Wednesday, February 06, 2013

Moving from brainstorming to doing to learning

Last Friday morning, I found myself with a group of professionals hopping along colored dinosaur tracks strewn along the ground, comparing my standing broad jump mark to a grasshopper’s, and fashioning tiny hand-weights, climbing holds, and stability balls out of clay. This was all in the name of solving real problems real educators face, and it was all before noon.

Welcome to the Schoolyard Scrimmage.

No, it's not a recess brawl or a lunchtime food fight. It's a collaborative problem solving party.

The event, organized by Hi Howard of Front Range BOCES and ReWork, brought professionals from disparate fields (architecture, philanthropy, law) together with education administrators to come up with solutions to real problems using a method called rapid prototyping.


Let’s unpack that a bit. Rapid prototyping is a process for quickly testing out potential solutions and getting real feedback from real people. The central idea is that if you incorporate user feedback (or as I like to call it, real people feedback) into the design process as early as possible, and continue to incorporate it through ideation, refinement, and production, you’ll learn more and get to a good solution more quickly and more efficiently.

Google’s Tom Chi is a rapid prototyping advocate, and we watched a short video where he gave us the hows and whys. Here are a few of his verbal gems:

“Most businesses are just a big guessathon....Don’t guess. Learn.” Chi says that is may feel like guessing is cheaper, but doing is cheaper if you can figure out how to do things quickly.

Don’t fail. Learn. Start-ups like to boast about failing fast, but Chi prefers to call it learning fast. The concept of failure puts you in an uncreative mindset. Ideas that ultimately succeed are often slightly modified versions of things that, technically, were failures.

Don’t argue. Just try it. Chi recommends that if you find yourself discussing whether or not something would work, force yourself to stop talking and start prototyping.
Quotes are better as doodles, right?
Here’s how rapid prototyping works:
  1. As quickly as possible, move from an idea to a working model that approximates it.
  2. Try out the working model on a customer/user (or someone who can stand in for one).
  3. Improve your model based on the feedback and do the process all over again.
For example, you can prototype an interaction by acting out a conversation, you can prototype an information campaign by sketching it up, or you can prototype a physical solution by building it.

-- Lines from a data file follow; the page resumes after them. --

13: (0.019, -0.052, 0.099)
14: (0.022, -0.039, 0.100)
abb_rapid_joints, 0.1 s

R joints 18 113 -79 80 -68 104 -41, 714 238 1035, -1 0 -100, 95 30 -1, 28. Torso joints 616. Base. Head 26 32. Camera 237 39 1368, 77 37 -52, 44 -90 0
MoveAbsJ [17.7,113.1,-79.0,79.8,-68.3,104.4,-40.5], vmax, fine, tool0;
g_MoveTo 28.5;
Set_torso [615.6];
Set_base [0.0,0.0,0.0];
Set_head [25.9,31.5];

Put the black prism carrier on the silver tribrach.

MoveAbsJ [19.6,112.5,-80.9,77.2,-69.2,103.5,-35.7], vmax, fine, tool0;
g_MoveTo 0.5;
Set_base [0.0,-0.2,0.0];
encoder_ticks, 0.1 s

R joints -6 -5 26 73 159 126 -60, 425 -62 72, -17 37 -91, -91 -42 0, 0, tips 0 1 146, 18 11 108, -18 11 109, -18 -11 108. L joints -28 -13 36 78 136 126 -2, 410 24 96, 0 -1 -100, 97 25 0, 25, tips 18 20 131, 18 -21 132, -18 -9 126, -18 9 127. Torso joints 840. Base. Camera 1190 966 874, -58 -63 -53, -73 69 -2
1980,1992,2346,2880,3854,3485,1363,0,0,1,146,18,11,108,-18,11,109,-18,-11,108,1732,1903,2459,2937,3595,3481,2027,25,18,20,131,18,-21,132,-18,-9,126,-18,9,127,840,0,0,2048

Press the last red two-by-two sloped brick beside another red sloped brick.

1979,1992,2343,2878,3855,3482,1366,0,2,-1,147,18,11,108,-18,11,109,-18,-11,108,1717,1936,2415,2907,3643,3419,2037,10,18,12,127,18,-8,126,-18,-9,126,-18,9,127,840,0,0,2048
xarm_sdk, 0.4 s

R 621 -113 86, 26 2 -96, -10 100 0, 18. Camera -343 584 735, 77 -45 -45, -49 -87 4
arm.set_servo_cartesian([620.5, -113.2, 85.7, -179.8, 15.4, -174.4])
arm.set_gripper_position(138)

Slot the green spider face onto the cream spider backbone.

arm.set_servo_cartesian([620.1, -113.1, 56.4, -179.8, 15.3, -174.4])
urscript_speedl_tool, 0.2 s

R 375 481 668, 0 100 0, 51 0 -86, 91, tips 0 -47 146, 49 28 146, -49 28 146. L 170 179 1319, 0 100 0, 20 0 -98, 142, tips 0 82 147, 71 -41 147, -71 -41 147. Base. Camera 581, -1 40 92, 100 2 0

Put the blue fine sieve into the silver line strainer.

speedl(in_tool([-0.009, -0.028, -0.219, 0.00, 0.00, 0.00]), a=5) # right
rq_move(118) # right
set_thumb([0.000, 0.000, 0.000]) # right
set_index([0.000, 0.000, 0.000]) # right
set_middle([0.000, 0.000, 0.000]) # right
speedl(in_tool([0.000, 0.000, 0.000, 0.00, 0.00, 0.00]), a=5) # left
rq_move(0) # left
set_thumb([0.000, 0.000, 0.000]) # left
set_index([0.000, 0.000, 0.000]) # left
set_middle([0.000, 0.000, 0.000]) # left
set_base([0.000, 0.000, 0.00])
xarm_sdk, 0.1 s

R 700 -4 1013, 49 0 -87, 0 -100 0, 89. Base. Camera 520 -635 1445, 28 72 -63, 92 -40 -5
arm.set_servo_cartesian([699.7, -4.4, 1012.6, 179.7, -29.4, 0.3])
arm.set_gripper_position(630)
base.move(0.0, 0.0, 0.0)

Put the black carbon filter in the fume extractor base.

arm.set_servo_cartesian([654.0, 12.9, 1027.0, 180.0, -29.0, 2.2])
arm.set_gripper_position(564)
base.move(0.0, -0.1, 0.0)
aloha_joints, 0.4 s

Easier said than done, right? At the Schoolyard Scrimmage, we worked in small, pre-determined groups and had a facilitated timeline that forced us to move from the brainstorming/ideation phase to the building phase to the testing phase. We tested and then iterated on two ideas -- so four cycles of rapid prototyping and user feedback. It was fast. And it was difficult. And it was fun.

In my group, working on how an elementary school might offer health and fitness programs in non-traditional spaces, brainstorming came easily. But rapid prototyping is not the same as rapid brainstorming. Finding the right focus that would allow us to prototype, learn, and iterate was the hardest part.

Nonetheless, the event was a success. And we all took home a new challenge: Bring rapid prototyping into our daily work. After few days back at my desk, I’ve found that this process makes sense conceptually, but has been hard to incorporate into my workflow. It’s more of a mental and cultural shift than anything else. But I have become more sensitive to times when we’re steeped in discussion rather than active experimentation, and I’ve been seeking out, and acting on, feedback as much as possible.

Whether it’s hopping along dinosaur tracks, doodling, or simply asking questions and soliciting feedback earlier and more frequently, I hope a rapid prototyping mindset will add a little color and insight to my day.

Best part: Learning - and trying - a new mode of thinking in a group setting.

Hardest part: Moving from ideation into prototyping and testing. For me, the ideation stage is the fun part. But it’s clear the prototyping and testing part is essential for ideas to succeed.

Biggest takeaway: If you find yourself guessing, speculating about, or discussing a problem, that’s great. It’s what we do as humans and it’s part of the creative process. But push yourself to find a quick and dirty way to test your guess. It’ll make your guesses go farther (and it’s also fun).